Extended Data Fig. 2: DEBIAS-M maintains its performance in log space and without observing the test set during training.

a, The progression of cross-batch similarity loss as a fitted online DEBIAS-M model adapts to samples from a previously unobserved study, by solely minimizing the cross-batch similarity loss. b, the predictive performance of the fitted online DEBIAS-M model throughout the adaptation iterations.

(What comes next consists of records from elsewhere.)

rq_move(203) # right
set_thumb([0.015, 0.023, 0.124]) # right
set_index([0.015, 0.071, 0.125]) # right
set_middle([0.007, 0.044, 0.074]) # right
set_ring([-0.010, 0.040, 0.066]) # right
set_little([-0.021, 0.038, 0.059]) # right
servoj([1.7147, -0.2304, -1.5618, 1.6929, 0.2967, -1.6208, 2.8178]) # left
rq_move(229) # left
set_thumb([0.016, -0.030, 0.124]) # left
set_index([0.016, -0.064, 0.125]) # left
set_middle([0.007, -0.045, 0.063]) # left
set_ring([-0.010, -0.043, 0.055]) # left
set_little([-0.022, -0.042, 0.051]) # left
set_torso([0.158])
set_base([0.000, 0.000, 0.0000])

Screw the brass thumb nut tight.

Although not directly used during the adaptation itself, the auROC of the model’s prediction on the held-out test increases as the cross-batch similarity increases. c, Box and swarm plots (Box, IQR; line, median; whiskers, nearest point to 1.5*IQR) comparing the auROC of DEBIAS-M (fitted and evaluated using the strategy in Extended Data Fig. 1a) with ‘Online DEBIAS-M’ (fitted and evaluated using the strategy in Extended Data Fig. 1c) on each held-out study, for the benchmarks used in Fig. 2a–c. Online DEBIAS-M demonstrated equivalent predictive performance on held-out studies. p - two-sided Wilcoxon signed-rank test. See Supplementary Tables 1, 3, 4 for information on studies and sample sizes. d-g, Same as Fig. 2, but comparing log-additive DEBIAS-M to batch-correction methods on clr-transformed data. Most methods operate only in relative abundance or count space, and we therefore transformed their outcome with centered log transformation. For a fair comparison, we also clr-transformed the output of regular DEBIAS-M (denoted ‘CLR(DEBIAS-M)’) PLSDA-batch was run on clr-transformed abundances. Voom-SNM is not included as it cannot operate on clr-transformed values and its output is not in non-negative relative abundance or count space. *, Fisher’s multiple comparison of one-sided DeLong tests p < 0.01 vs. DEBIAS-M. See Supplementary Table 7 for exact p values.